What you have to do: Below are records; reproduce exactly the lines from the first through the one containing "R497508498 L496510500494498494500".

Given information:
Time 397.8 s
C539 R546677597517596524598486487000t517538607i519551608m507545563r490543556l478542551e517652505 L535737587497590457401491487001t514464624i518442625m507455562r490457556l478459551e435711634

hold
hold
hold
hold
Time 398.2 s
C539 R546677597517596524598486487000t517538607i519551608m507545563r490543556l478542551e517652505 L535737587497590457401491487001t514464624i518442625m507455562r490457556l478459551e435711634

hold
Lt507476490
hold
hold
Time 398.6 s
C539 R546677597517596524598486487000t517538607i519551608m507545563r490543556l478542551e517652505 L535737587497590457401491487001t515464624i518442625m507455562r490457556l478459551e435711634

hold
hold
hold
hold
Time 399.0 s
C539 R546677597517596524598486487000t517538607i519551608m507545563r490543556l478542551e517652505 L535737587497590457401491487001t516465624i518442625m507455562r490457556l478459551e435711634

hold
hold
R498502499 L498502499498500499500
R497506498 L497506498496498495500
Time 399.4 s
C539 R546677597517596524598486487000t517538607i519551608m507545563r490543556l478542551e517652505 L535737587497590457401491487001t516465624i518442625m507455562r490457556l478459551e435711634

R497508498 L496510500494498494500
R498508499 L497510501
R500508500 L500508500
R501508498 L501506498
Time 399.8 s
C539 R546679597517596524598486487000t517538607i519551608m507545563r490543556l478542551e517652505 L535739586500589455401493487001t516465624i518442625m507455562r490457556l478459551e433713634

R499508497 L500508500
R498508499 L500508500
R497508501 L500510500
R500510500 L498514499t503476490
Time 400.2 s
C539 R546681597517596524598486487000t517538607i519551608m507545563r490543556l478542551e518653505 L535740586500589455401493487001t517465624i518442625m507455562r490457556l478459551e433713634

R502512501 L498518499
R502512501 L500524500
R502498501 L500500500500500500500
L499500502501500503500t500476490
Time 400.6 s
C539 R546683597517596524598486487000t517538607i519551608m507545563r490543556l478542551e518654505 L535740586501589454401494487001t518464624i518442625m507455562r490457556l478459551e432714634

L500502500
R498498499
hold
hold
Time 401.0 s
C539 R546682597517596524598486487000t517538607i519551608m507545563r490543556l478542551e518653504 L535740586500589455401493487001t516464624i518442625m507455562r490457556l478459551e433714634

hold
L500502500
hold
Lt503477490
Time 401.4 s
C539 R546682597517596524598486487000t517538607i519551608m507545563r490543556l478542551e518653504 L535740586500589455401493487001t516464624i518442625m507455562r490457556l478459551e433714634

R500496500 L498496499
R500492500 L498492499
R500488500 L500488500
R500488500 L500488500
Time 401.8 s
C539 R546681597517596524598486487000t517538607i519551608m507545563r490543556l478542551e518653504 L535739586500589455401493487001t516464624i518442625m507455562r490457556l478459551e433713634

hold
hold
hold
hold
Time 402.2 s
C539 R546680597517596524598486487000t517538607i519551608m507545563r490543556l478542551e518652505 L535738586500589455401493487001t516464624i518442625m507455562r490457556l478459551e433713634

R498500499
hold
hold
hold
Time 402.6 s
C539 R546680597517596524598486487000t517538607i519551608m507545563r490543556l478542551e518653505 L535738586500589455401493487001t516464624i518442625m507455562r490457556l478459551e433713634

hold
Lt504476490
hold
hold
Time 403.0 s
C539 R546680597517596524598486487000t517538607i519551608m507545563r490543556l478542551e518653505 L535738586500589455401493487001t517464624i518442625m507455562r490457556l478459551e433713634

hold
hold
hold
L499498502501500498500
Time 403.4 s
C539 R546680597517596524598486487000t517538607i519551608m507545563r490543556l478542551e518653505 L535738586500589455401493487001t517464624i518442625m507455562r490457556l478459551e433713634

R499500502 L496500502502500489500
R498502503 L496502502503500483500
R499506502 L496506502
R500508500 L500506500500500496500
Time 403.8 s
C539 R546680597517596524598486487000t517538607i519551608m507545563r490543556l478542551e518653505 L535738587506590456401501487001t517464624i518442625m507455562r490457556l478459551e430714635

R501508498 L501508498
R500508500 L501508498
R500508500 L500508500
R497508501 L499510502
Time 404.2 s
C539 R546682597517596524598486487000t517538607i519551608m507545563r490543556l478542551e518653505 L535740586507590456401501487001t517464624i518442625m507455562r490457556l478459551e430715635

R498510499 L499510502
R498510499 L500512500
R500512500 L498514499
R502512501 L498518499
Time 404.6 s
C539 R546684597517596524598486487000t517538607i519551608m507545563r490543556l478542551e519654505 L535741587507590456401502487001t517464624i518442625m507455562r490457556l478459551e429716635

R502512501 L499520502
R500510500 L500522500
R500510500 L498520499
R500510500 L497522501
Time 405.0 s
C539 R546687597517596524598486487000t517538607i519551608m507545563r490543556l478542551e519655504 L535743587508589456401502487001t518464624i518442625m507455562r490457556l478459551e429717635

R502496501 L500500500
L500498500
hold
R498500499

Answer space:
Time 397.8 s
C539 R546677597517596524598486487000t517538607i519551608m507545563r490543556l478542551e517652505 L535737587497590457401491487001t514464624i518442625m507455562r490457556l478459551e435711634

hold
hold
hold
hold
Time 398.2 s
C539 R546677597517596524598486487000t517538607i519551608m507545563r490543556l478542551e517652505 L535737587497590457401491487001t514464624i518442625m507455562r490457556l478459551e435711634

hold
Lt507476490
hold
hold
Time 398.6 s
C539 R546677597517596524598486487000t517538607i519551608m507545563r490543556l478542551e517652505 L535737587497590457401491487001t515464624i518442625m507455562r490457556l478459551e435711634

hold
hold
hold
hold
Time 399.0 s
C539 R546677597517596524598486487000t517538607i519551608m507545563r490543556l478542551e517652505 L535737587497590457401491487001t516465624i518442625m507455562r490457556l478459551e435711634

hold
hold
R498502499 L498502499498500499500
R497506498 L497506498496498495500
Time 399.4 s
C539 R546677597517596524598486487000t517538607i519551608m507545563r490543556l478542551e517652505 L535737587497590457401491487001t516465624i518442625m507455562r490457556l478459551e435711634

R497508498 L496510500494498494500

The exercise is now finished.